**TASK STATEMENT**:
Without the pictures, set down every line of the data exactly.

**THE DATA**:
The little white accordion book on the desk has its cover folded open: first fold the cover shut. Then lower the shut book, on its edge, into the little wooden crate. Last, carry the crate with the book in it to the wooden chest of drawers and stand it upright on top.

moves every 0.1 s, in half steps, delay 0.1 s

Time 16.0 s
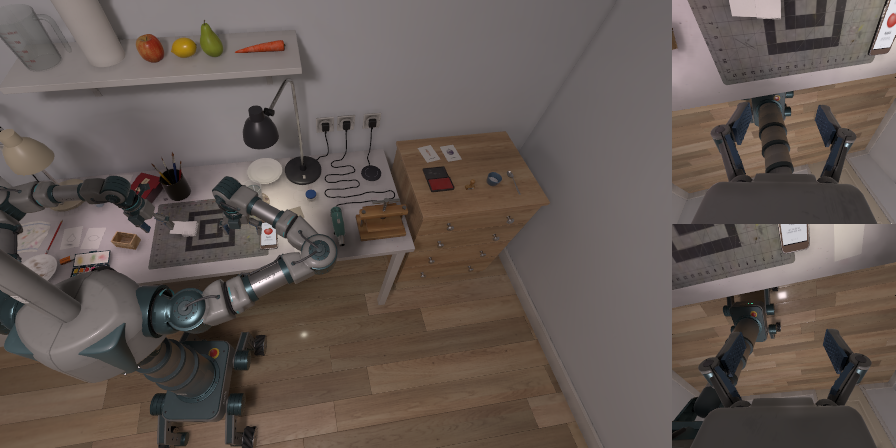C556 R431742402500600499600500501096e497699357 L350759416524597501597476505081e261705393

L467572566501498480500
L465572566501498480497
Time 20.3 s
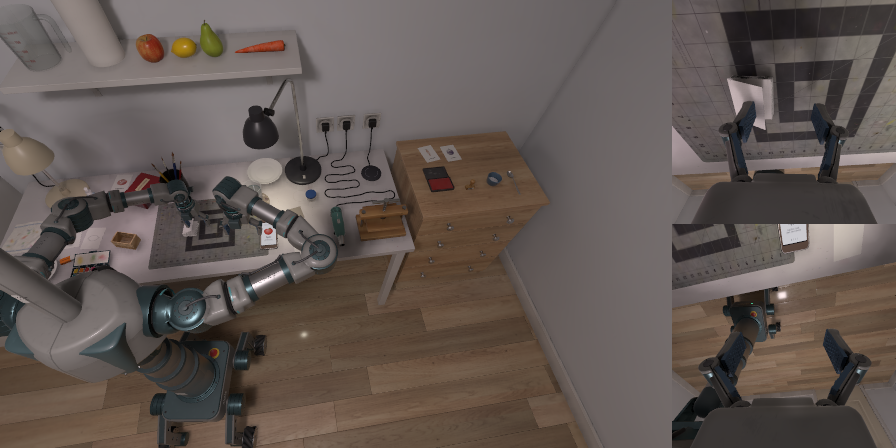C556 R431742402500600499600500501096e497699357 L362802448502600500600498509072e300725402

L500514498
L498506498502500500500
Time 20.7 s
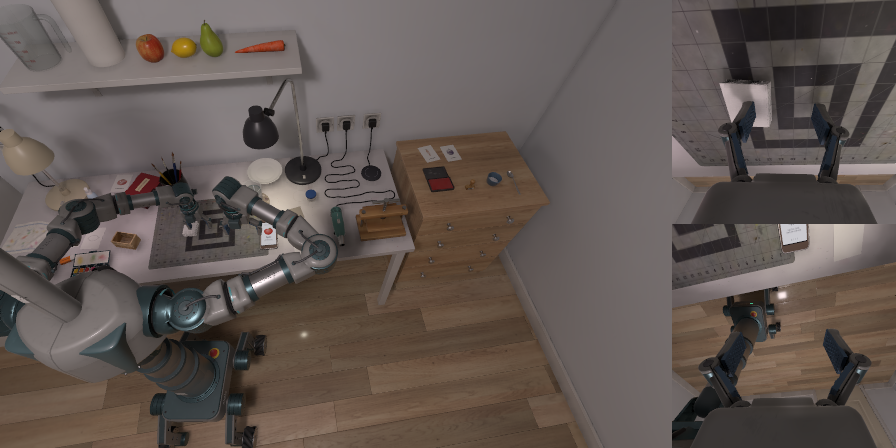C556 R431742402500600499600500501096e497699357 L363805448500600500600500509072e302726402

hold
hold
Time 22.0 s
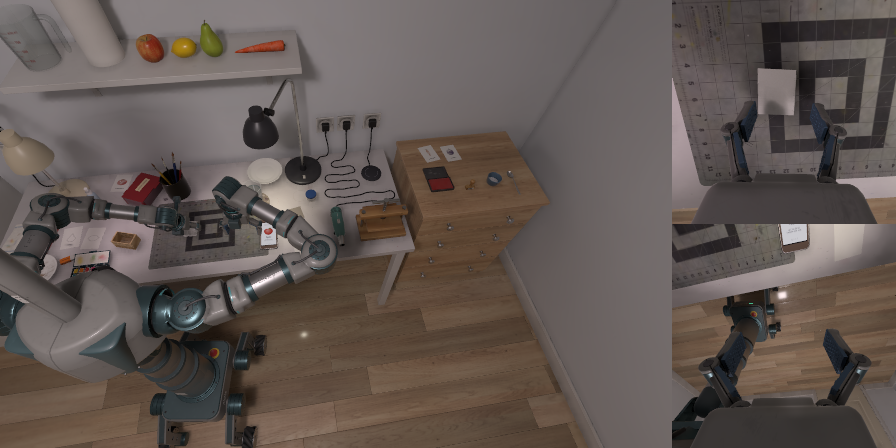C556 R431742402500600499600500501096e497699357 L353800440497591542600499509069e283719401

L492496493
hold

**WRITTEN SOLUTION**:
The little white accordion book on the desk has its cover folded open: first fold the cover shut. Then lower the shut book, on its edge, into the little wooden crate. Last, carry the crate with the book in it to the wooden chest of drawers and stand it upright on top.

moves every 0.1 s, in half steps, delay 0.1 s

Time 16.0 s
C556 R431742402500600499600500501096e497699357 L350759416524597501597476505081e261705393

L467572566501498480500
L465572566501498480497
Time 20.3 s
C556 R431742402500600499600500501096e497699357 L362802448502600500600498509072e300725402

L500514498
L498506498502500500500
Time 20.7 s
C556 R431742402500600499600500501096e497699357 L363805448500600500600500509072e302726402

hold
hold
Time 22.0 s
C556 R431742402500600499600500501096e497699357 L353800440497591542600499509069e283719401

L492496493
hold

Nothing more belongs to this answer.